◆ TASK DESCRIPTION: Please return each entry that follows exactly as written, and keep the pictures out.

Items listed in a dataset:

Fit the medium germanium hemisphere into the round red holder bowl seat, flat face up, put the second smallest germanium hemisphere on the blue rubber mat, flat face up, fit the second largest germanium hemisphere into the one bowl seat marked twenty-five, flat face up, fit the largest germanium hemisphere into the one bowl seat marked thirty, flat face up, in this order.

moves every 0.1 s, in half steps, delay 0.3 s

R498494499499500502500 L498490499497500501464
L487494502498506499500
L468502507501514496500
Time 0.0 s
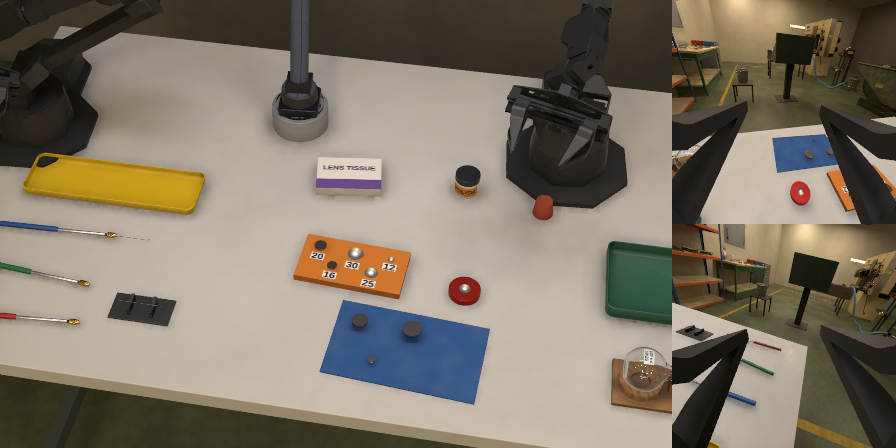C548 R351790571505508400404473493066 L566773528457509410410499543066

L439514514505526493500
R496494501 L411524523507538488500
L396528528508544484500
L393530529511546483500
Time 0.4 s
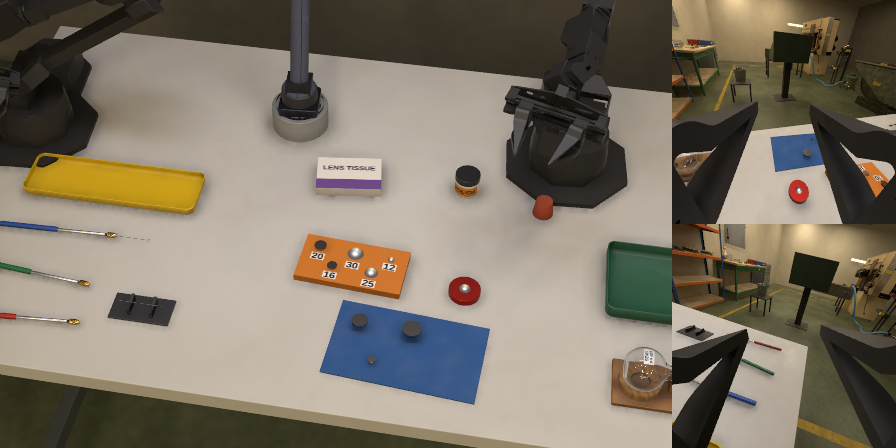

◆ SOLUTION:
Fit the medium germanium hemisphere into the round red holder bowl seat, flat face up, put the second smallest germanium hemisphere on the blue rubber mat, flat face up, fit the second largest germanium hemisphere into the one bowl seat marked twenty-five, flat face up, fit the largest germanium hemisphere into the one bowl seat marked thirty, flat face up, in this order.

moves every 0.1 s, in half steps, delay 0.3 s

R498494499499500502500 L498490499497500501464
L487494502498506499500
L468502507501514496500
Time 0.0 s
C548 R351790571505508400404473493066 L566773528457509410410499543066

L439514514505526493500
R496494501 L411524523507538488500
L396528528508544484500
L393530529511546483500
Time 0.4 s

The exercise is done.